Characteristics of children's stories and their elements

To distinguish children’s stories from literary stories made for adults, it is enough to recognize that while the literary story is limited to capturing the characters at a certain moment of their action, the children’s story offers the closed curve of a life, of an adventure or an action. In the children’s story, this action, life or adventure appears broken down into actions, behaviors or characters that are normally repeated three times, despite the limited length of the children’s story.

In addition to this difference, in terms of structure, there are other clear differences, such as that the themes of children’s stories are different from the themes of literary stories for adults, although the truth is that there need not be too many taboo themes in children’s stories.

The number three is a symbolic number in the children’s story. This triple repetition favors the retention and understanding of the argument , as well as other effects, such as enhancing observation and fostering the child’s critical spirit by offering similar behaviors with slight differences.
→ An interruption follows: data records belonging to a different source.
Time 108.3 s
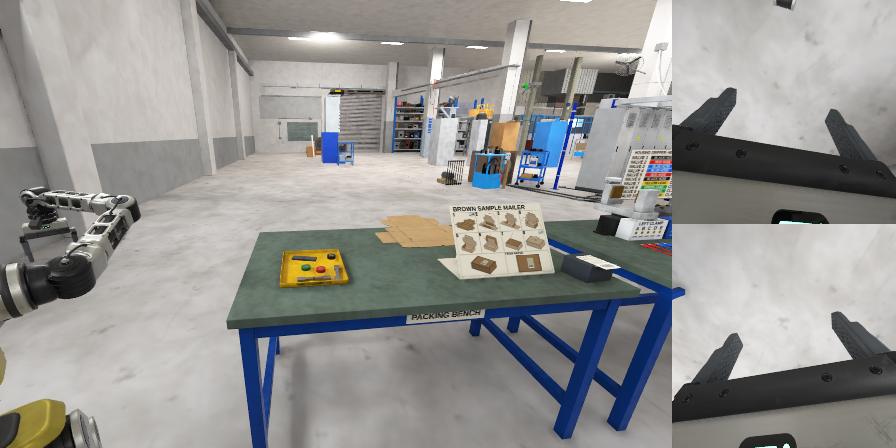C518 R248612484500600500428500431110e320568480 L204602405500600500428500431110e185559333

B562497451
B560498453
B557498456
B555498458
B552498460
Another possibility of triple repetition is the presentation of different behavior models, with which the child can successively identify in the search for the happy ending and the triumph, which normally corresponds to the third character or the third behavior.
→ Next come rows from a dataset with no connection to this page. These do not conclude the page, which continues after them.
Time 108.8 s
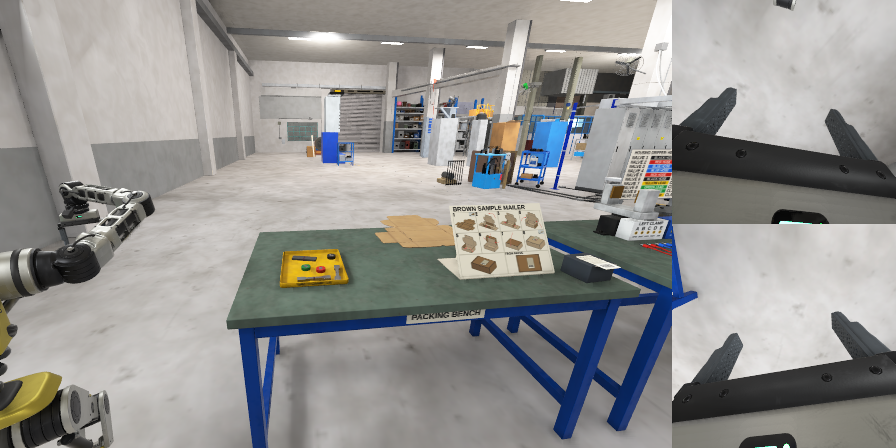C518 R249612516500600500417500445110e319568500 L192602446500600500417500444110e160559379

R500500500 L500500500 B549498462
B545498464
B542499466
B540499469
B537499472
There are differences between the fable and the story , the most important being the purpose of each of them and how it affects the child’s thinking. While the story makes the child himself feel identified with the protagonist of the story , the fable does not have that meaning, he can only try to understand the punishment or the problem that can lead him to perform certain actions that are summarized in the call moral. In addition, it does not allow the child to imagine other possible scenarios for the story, having a very specific meaning.
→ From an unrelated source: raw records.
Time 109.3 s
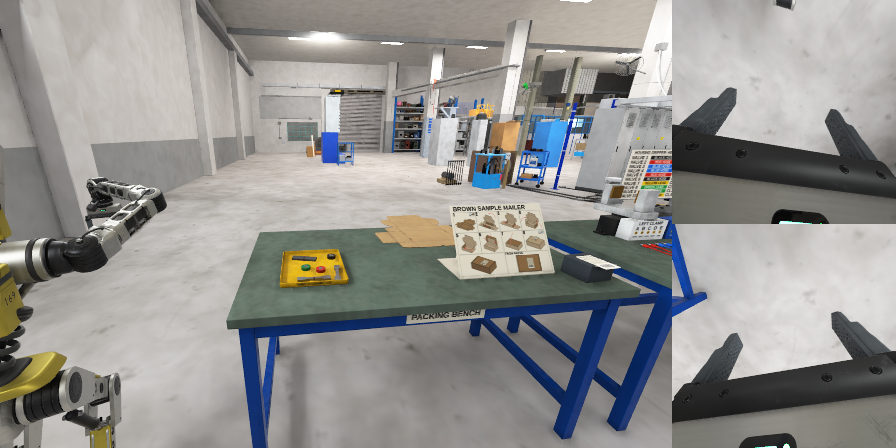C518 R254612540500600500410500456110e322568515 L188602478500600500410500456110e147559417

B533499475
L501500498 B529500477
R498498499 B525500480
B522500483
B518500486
Another characteristic of the children’s story is the happy ending , which is so ingrained that just as there are generic formulas to introduce the stories ( once upon a time …), there are generic formulas to finish them (… and they were happy and ate partridges ), with the peculiarity of that these endings always imply the happy ending.

Some contemporary authors have allowed themselves to ignore the existence or importance of the happy ending and have met with the rejection of many children and adults; However, other authors believe that the happy ending contributes to creating an excessively idealized vision of reality in the child. And you do you think?